Given the weakness in the market (and the 10% haircut mentioned previously), how can this be? Further, the gross profit from a home for next year is forecasted to be 17.9% for Pulte (using Susquehanna Financials' numbers). While this number is the lowest since 2001, I think it may actually be too high. The average selling price of a unit, while having an inflation component, should be lower year over year and not higher. This will affect revenue figures for Pulte and for others who are holding the same assumptions. Thus, the market, while thinking these companies have hit rock bottom, perhaps have another wave coming to them.
Now, I am a chartist first and a fundamentalist second.
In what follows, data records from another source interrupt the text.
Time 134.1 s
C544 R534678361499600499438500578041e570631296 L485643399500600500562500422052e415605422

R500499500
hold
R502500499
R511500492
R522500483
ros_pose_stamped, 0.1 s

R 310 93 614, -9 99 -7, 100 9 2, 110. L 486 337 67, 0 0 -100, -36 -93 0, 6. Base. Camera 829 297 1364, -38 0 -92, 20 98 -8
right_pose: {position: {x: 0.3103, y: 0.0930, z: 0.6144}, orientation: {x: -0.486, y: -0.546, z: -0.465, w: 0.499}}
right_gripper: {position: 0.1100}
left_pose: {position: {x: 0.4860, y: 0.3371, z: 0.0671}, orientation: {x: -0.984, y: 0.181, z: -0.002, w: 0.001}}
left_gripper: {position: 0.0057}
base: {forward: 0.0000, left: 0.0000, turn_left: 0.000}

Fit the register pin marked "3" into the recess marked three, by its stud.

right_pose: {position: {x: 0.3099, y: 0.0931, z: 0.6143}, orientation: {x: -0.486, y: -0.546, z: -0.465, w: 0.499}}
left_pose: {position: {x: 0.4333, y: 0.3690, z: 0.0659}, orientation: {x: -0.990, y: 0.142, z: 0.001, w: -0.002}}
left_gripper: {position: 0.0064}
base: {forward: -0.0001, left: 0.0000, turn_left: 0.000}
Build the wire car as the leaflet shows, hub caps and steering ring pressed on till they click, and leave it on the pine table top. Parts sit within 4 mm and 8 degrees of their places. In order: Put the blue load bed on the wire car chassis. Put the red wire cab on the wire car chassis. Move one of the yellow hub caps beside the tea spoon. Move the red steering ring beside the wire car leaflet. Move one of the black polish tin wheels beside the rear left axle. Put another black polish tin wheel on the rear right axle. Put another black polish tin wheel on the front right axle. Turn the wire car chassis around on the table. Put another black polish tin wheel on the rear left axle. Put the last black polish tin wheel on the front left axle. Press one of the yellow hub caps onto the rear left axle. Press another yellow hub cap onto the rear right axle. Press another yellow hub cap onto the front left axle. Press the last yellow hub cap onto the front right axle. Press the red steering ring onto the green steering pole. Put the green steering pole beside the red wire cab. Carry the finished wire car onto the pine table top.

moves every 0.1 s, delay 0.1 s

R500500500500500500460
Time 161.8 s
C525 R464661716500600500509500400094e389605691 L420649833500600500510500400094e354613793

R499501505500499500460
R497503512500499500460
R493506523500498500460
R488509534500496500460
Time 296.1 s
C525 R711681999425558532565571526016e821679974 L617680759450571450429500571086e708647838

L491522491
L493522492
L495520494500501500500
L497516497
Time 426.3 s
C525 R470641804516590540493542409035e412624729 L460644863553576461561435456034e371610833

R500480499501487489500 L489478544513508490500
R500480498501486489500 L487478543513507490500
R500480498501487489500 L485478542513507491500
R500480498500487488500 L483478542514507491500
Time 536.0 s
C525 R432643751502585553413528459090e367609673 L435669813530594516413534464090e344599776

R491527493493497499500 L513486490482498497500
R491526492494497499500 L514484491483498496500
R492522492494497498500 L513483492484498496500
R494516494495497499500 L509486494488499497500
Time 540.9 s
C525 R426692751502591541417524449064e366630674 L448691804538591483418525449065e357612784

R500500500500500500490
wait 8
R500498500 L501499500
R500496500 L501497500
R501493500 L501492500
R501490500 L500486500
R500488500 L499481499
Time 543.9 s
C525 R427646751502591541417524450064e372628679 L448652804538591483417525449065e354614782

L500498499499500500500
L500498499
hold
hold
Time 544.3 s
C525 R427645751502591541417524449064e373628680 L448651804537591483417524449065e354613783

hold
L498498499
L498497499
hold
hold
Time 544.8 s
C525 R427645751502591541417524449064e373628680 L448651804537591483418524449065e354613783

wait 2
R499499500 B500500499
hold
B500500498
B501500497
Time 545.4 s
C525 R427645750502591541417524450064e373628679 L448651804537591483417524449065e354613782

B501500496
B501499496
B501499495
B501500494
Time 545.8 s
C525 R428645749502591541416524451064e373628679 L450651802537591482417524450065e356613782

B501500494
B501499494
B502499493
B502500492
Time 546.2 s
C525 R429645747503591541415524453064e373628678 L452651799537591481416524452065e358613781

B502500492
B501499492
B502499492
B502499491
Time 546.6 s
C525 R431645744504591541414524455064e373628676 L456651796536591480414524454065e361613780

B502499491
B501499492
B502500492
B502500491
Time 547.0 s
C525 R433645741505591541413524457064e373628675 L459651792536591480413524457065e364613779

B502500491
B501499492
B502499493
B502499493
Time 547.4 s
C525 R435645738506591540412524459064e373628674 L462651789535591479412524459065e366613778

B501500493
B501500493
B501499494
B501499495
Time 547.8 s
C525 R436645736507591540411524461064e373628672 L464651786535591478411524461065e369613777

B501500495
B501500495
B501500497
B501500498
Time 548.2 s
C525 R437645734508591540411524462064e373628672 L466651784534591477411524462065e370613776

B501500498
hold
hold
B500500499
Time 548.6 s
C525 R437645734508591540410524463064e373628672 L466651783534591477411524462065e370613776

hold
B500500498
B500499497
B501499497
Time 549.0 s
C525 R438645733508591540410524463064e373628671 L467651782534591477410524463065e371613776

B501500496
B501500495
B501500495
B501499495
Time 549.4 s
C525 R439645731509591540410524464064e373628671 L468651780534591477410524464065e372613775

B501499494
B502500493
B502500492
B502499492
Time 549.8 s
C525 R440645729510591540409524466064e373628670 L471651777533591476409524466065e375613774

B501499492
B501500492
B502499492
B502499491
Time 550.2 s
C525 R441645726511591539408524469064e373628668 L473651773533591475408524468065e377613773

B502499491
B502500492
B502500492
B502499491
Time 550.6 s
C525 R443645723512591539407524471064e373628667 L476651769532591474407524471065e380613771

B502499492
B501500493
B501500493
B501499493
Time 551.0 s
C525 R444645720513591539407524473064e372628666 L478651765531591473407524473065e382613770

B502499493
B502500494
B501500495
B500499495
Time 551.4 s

I believe the charts tell the story first and the analysts follow in a few months. Since Pulte has turned up in rather convincing fashion over the last few months, this has got me wondering if this is a rally in a bear market or something more? I think it is a rally in a bear market though I believe highly that this rally is driven by the broad market and not the fundamentals.
In this case, the S&P 500 is moving higher and the Housing Sector Index [HGX] is attempting a comeback of sorts by tagging along on the move. How long does the bounce occur for the homebuilders? I think for the likes of Pulte, you will see the stock continue to rally. Maybe a target of $35 is not out of the question but beyond this level, in my opinion, will be difficult to achieve. Further, I think your risk adjusted return is better in holding the S&P 500 (NYSEARCA:SPY) than holding a homebuilder or the HGX in general. The S&P is growing earnings at a greater clip than its PE while the homebuilders do not have growth and if anything, a risk that earnings continue to languish or move lower.
This is not to say though that I would not buy Pulte. This company is the first to reverse off its lows in the HGX. Beazer (NYSE:BZH) continues to be very weak. Lennar is doing nothing and perhaps DH Horton will break out to the upside this month. But at the moment, Pulte appears to be the only one that I would get excited about and at the moment.
However, there are several issues in owning Pulte. For one, Pulte’s historical PE range is about 8.5-9.5x earnings. Currently it is trading at 10x its 2007 earnings. It is trading at the bottom end of its price to book near 1.2x but given the risk that there could be more write downs this fall, this ratio could be revised up, making the company less cheap. Lastly, it has had earnings growth every year since 1998. Given the premium companies get from earnings growth these days, I have to believe this is a major negative.
So what does one do when the fundamentals and the technicals collide? Being a technician, I do the following. I ride Pulte higher with a stop below the lows near $28. I look for the $35 level and say goodbye or at least cut back the position. Normally when I buy a stock, it must be trading cheap to growth and closer to its historical book. Further, it must have a positive chart and an upward trend line.
In Pulte’s case, only the book value argument holds. The technical chart pattern is a reversal of sorts but I do not think that beyond $35 is the place that PHM will visit. Interestingly enough, at that point, the trend will either turn up or be rejected. I am betting on the latter.